Ciertamente, el Creador del universo puede curar absolutamente todas las
enfermedades patológicas. Pero, para
la curación de las enfermedades espirituales, es necesaria la colaboración
espontánea y libre del "paciente" porque Dios no puede ir en contra
de nuestra libertad, y nos invita a la salvación con nosotros: “El que te creó sin ti, no te salvará sin
ti” (San Agustín).
Para algunos
de los presentes, como los escribas, fariseos y judíos en general, las palabras de Nuestro Señor anunciando el
perdón de los pecados parecían una verdadera blasfemia. Para ellos Jesús es un
arrogante, ya que sólo Dios puede perdonar.

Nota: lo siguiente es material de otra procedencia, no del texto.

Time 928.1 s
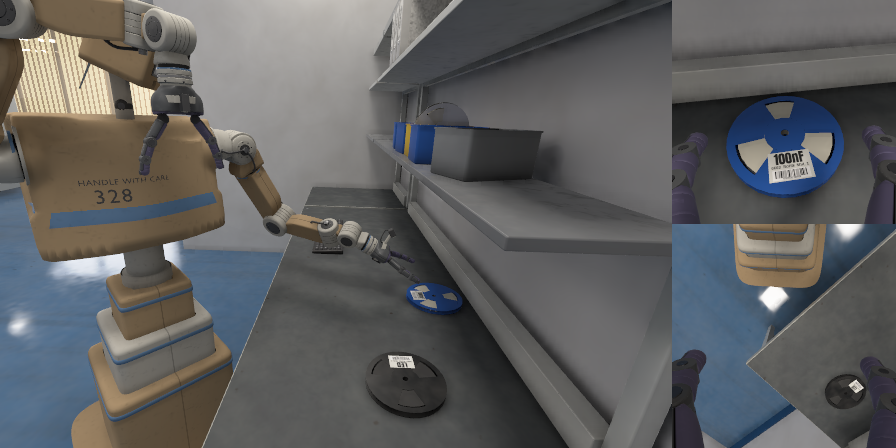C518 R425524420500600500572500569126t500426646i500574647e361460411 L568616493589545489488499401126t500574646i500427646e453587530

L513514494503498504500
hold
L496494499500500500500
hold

Jesús, que conoce sus corazones les
reprocha su incredulidad. La expresión de Cristo: “para que sepáis que el Hijo del hombre tiene poder de perdonar los
pecados…” indica que no sólo puede perdonar Dios, sino que en Jesús,
también puede perdonar un hombre, como acontece en el sacramento de la
confesión, donde el sacerdote concede la absolución en virtud del poder dado
por Jesús a su Santa Iglesia.
El tema del
perdón de los pecados aparece de nuevo en San Mateo XVIII y al final del Evangelio
se afirma que ello tiene sus raíces en la muerte de Jesús en la Cruz (XXVI, 28). Pero en nuestro contexto el perdón
de los pecados aparece unido a la exigencia de la misericordia como se hace
presente en el siguiente episodio, la vocación de Mateo: “misericordia quiero, que no sacrificio. Porque no he venido a llamar a
justos, sino a pecadores” (San Mateo IX, 13).
Estas
palabras de Jesús pretenden decir que Él ha hecho visible el perdón de Dios,
del que todo hombre una vez hecho partícipe, ha de tener un corazón que
perdonado, sea capaz de perdonar, que una vez reconciliado sea reconciliador. Colocarse de pie y caminar implica
llevar el testimonio de la misericordia del Señor especialmente a aquellos
corazones y ambientes más cerrados a la Palabra del Señor, recordando que una
gota de miel puede más que mil de hiel, y que el perdón puede más que el
pecado, porque Jesús en la Cruz lo ha vencido ¡para siempre! ¡Que Viva Cristo Rey!